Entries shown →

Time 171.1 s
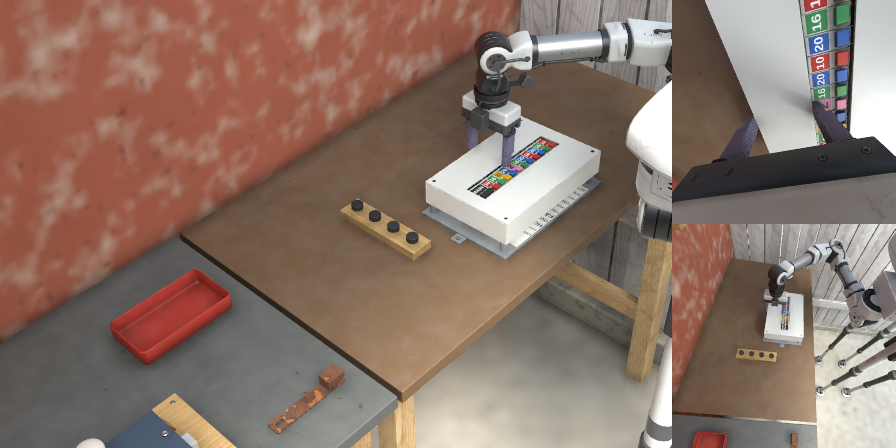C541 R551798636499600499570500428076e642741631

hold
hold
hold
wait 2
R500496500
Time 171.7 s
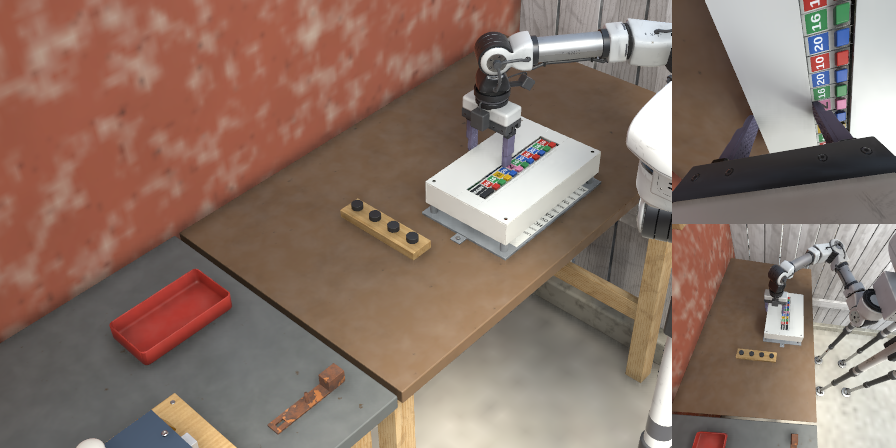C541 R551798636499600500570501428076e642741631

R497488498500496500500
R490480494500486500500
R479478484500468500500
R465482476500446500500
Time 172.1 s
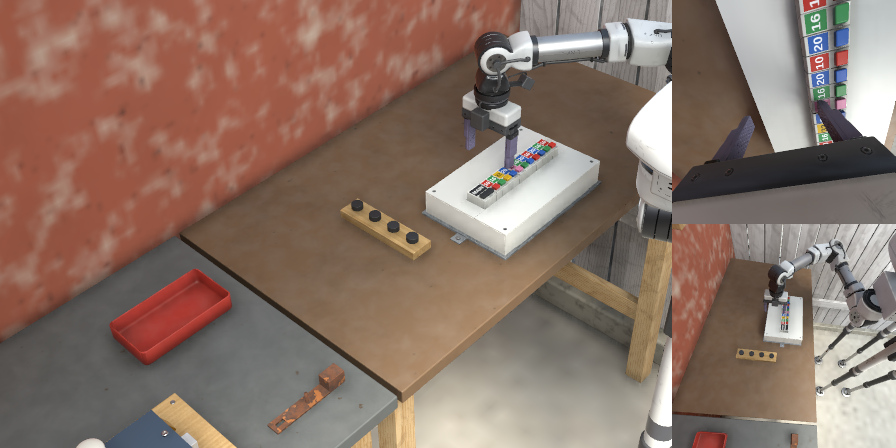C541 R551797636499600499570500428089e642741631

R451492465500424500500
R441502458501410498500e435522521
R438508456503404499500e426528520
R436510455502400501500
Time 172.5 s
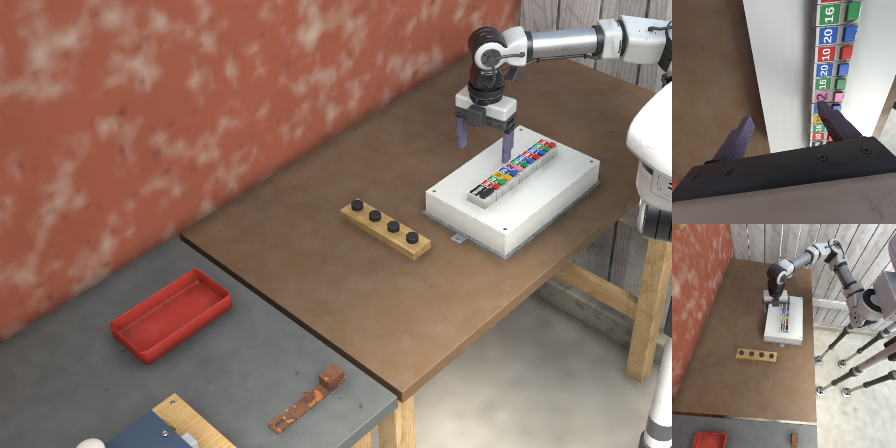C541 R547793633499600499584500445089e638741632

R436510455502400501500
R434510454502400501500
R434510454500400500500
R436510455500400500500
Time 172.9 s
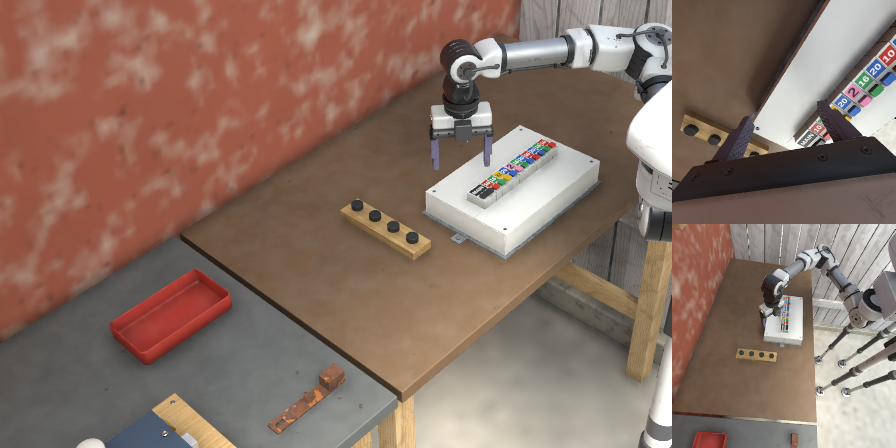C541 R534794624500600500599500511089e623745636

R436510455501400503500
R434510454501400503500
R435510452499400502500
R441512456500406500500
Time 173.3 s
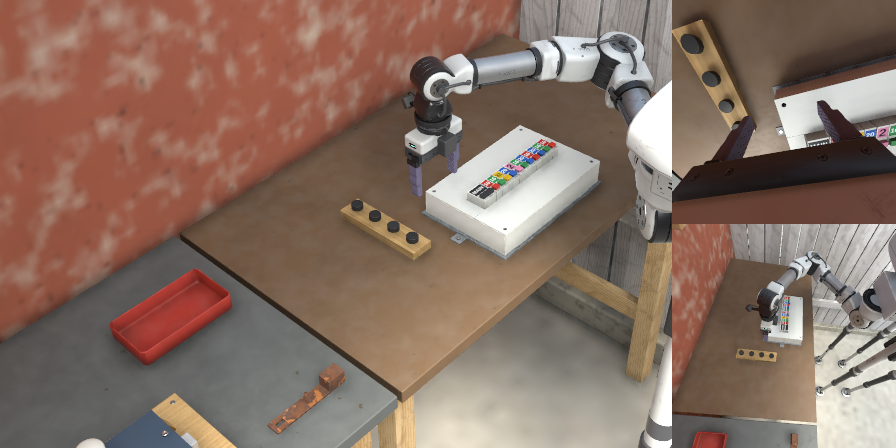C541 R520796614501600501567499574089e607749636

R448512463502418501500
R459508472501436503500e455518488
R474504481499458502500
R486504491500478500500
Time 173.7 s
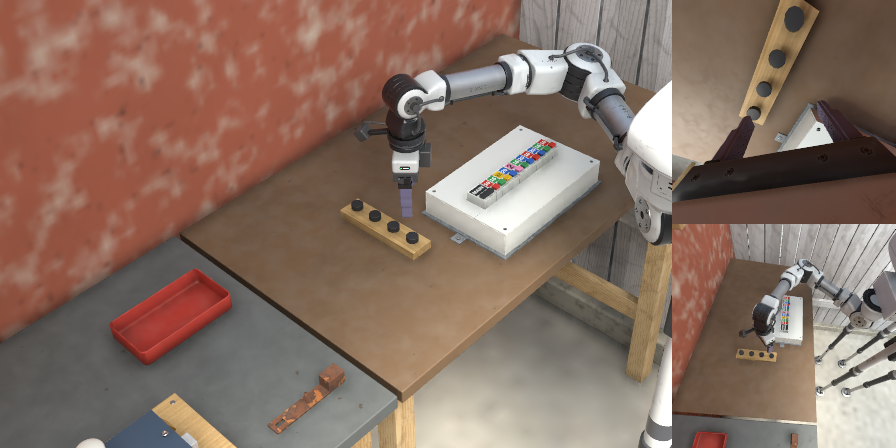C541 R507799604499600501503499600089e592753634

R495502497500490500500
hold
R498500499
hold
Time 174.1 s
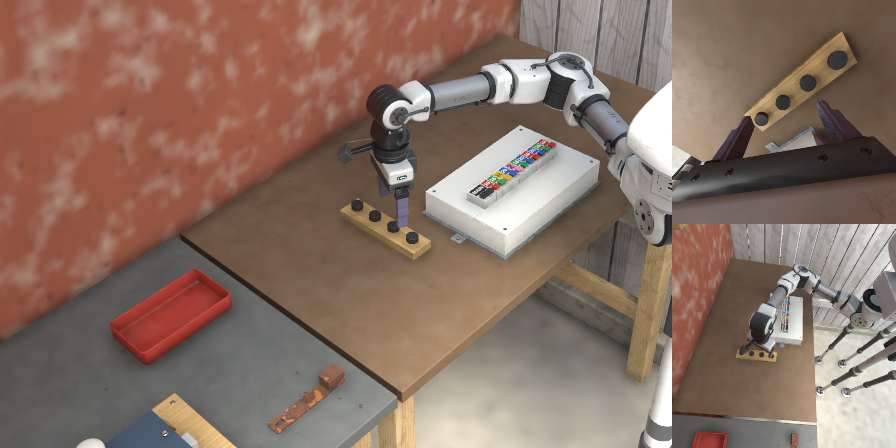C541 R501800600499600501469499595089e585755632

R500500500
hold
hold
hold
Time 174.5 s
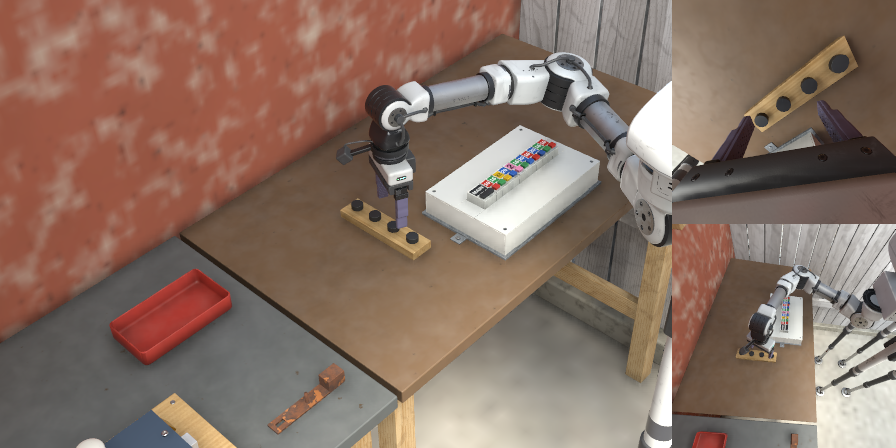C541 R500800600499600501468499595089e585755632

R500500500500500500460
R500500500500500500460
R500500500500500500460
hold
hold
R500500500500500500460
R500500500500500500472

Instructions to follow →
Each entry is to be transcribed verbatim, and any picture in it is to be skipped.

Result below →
Time 171.1 s
C541 R551798636499600499570500428076e642741631

hold
hold
hold
wait 2
R500496500
Time 171.7 s
C541 R551798636499600500570501428076e642741631

R497488498500496500500
R490480494500486500500
R479478484500468500500
R465482476500446500500
Time 172.1 s
C541 R551797636499600499570500428089e642741631

R451492465500424500500
R441502458501410498500e435522521
R438508456503404499500e426528520
R436510455502400501500
Time 172.5 s
C541 R547793633499600499584500445089e638741632

R436510455502400501500
R434510454502400501500
R434510454500400500500
R436510455500400500500
Time 172.9 s
C541 R534794624500600500599500511089e623745636

R436510455501400503500
R434510454501400503500
R435510452499400502500
R441512456500406500500
Time 173.3 s
C541 R520796614501600501567499574089e607749636

R448512463502418501500
R459508472501436503500e455518488
R474504481499458502500
R486504491500478500500
Time 173.7 s
C541 R507799604499600501503499600089e592753634

R495502497500490500500
hold
R498500499
hold
Time 174.1 s
C541 R501800600499600501469499595089e585755632

R500500500
hold
hold
hold
Time 174.5 s
C541 R500800600499600501468499595089e585755632

R500500500500500500460
R500500500500500500460
R500500500500500500460
hold
hold
R500500500500500500460
R500500500500500500472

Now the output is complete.